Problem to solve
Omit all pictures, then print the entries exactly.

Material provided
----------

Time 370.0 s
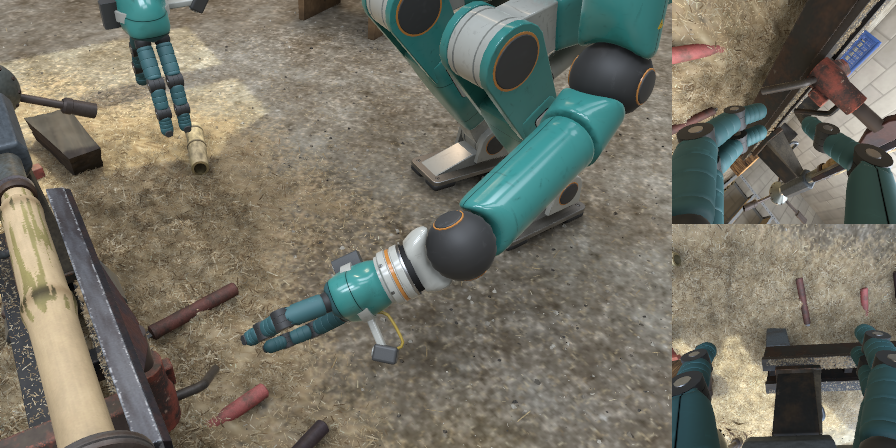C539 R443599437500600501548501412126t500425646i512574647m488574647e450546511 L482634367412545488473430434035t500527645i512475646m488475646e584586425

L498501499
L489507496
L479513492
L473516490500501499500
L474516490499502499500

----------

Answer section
Time 370.0 s
C539 R443599437500600501548501412126t500425646i512574647m488574647e450546511 L482634367412545488473430434035t500527645i512475646m488475646e584586425

L498501499
L489507496
L479513492
L473516490500501499500
L474516490499502499500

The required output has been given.